One of the initial blaring inaccuracies that I discovered in the media was that the female boxers who were currently fighting at the time in the 1990’s were staking claims to being the true “pioneers”  in many frontiers of the sport.   When I discovered what was happening to the history of women’s boxing, it made me more determined to “Set the Record Straight” and to give credit and homage to many of the  great past female boxers, who were the women who actually paved many of the roads for the current boxers.

I spent the first two years from 1996 to 1998, solely researching any and everything that I could find about the sport and the female current and past boxers.  I contacted gyms, boxers, trainers, managers, promoters, boxing commissions, FightFax, newspaper archives, sending out letters, emails, posting on forums and tried to do anything by any means possible to dig into discovering the true history of the sport.

In retrospect, I look back at this long road of researching and investigating, and never realized at the time how difficult this journey was truly going to be and where it ultimately would take me after many years on my mission to uncover the past and the truth.

In  May of 1998, I was ready to deliver to the world the true history of the sport—or what I thought was the truth, when I went live on the net with the newly named site called, WBAN (Women Boxing Archive Network).
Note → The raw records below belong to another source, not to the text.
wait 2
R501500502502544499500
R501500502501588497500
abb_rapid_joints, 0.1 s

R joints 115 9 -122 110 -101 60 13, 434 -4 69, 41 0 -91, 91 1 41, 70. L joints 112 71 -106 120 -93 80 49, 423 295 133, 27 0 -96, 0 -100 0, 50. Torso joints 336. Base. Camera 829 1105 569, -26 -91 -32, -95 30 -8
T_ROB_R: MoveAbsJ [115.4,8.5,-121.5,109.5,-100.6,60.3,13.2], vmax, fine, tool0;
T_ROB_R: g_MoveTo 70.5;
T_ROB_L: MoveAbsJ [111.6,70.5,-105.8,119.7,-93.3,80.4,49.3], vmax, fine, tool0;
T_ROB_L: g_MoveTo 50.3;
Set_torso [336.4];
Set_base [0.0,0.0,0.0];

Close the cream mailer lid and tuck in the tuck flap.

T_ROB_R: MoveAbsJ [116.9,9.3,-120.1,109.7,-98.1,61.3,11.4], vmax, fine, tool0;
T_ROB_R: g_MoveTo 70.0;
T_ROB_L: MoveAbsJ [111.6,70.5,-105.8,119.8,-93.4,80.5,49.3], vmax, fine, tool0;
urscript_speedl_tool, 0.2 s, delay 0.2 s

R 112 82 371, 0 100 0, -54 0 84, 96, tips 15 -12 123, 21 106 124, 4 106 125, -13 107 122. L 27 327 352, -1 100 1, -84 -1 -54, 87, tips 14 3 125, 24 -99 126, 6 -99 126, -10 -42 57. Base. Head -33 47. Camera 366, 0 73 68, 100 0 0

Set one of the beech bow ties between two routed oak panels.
Unfortunately at that time in 1998, in what I thought was the accuracy of the history of women’s boxing that I had published on the Internet in the two years of research, I began to realize that I had  only scratched the surface of what had happened in the past.

The boxing community worldwide who had taken an interest in my journey on the net began to send in historical documents, old photos, boxing records, hotel records of fighters, boxing magazines from the past, newspaper clippings, old videos of women boxing, and the list goes on to the point that I actually had to build on a special room in my house to store all of this valuable data and memorabilia.